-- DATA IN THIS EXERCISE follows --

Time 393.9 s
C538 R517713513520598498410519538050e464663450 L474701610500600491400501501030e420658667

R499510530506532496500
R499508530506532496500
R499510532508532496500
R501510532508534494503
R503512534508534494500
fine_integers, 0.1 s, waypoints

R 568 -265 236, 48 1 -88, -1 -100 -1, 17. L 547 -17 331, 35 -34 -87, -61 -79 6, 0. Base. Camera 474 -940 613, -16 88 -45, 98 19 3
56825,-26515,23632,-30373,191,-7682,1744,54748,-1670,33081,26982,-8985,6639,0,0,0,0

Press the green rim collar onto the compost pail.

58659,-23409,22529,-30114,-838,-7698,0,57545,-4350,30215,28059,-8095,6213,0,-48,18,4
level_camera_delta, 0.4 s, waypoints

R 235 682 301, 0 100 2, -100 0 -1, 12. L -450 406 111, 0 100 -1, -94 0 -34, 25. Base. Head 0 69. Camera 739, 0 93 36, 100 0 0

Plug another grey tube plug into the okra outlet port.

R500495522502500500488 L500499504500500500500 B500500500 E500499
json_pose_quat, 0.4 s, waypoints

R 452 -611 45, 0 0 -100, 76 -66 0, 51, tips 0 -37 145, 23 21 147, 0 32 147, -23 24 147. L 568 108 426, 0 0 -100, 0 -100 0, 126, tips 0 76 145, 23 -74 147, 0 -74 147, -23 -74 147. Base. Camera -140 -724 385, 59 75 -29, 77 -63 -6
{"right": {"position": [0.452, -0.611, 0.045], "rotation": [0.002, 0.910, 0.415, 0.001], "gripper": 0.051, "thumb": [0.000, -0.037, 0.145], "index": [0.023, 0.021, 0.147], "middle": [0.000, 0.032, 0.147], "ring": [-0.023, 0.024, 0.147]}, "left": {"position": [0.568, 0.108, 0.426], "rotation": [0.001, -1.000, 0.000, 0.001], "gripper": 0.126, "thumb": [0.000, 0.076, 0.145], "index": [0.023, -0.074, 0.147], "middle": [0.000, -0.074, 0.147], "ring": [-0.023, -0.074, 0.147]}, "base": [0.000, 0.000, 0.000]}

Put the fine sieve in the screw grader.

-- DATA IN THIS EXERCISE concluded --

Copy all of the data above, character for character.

Time 393.9 s
C538 R517713513520598498410519538050e464663450 L474701610500600491400501501030e420658667

R499510530506532496500
R499508530506532496500
R499510532508532496500
R501510532508534494503
R503512534508534494500
fine_integers, 0.1 s, waypoints

R 568 -265 236, 48 1 -88, -1 -100 -1, 17. L 547 -17 331, 35 -34 -87, -61 -79 6, 0. Base. Camera 474 -940 613, -16 88 -45, 98 19 3
56825,-26515,23632,-30373,191,-7682,1744,54748,-1670,33081,26982,-8985,6639,0,0,0,0

Press the green rim collar onto the compost pail.

58659,-23409,22529,-30114,-838,-7698,0,57545,-4350,30215,28059,-8095,6213,0,-48,18,4
level_camera_delta, 0.4 s, waypoints

R 235 682 301, 0 100 2, -100 0 -1, 12. L -450 406 111, 0 100 -1, -94 0 -34, 25. Base. Head 0 69. Camera 739, 0 93 36, 100 0 0

Plug another grey tube plug into the okra outlet port.

R500495522502500500488 L500499504500500500500 B500500500 E500499
json_pose_quat, 0.4 s, waypoints

R 452 -611 45, 0 0 -100, 76 -66 0, 51, tips 0 -37 145, 23 21 147, 0 32 147, -23 24 147. L 568 108 426, 0 0 -100, 0 -100 0, 126, tips 0 76 145, 23 -74 147, 0 -74 147, -23 -74 147. Base. Camera -140 -724 385, 59 75 -29, 77 -63 -6
{"right": {"position": [0.452, -0.611, 0.045], "rotation": [0.002, 0.910, 0.415, 0.001], "gripper": 0.051, "thumb": [0.000, -0.037, 0.145], "index": [0.023, 0.021, 0.147], "middle": [0.000, 0.032, 0.147], "ring": [-0.023, 0.024, 0.147]}, "left": {"position": [0.568, 0.108, 0.426], "rotation": [0.001, -1.000, 0.000, 0.001], "gripper": 0.126, "thumb": [0.000, 0.076, 0.145], "index": [0.023, -0.074, 0.147], "middle": [0.000, -0.074, 0.147], "ring": [-0.023, -0.074, 0.147]}, "base": [0.000, 0.000, 0.000]}

Put the fine sieve in the screw grader.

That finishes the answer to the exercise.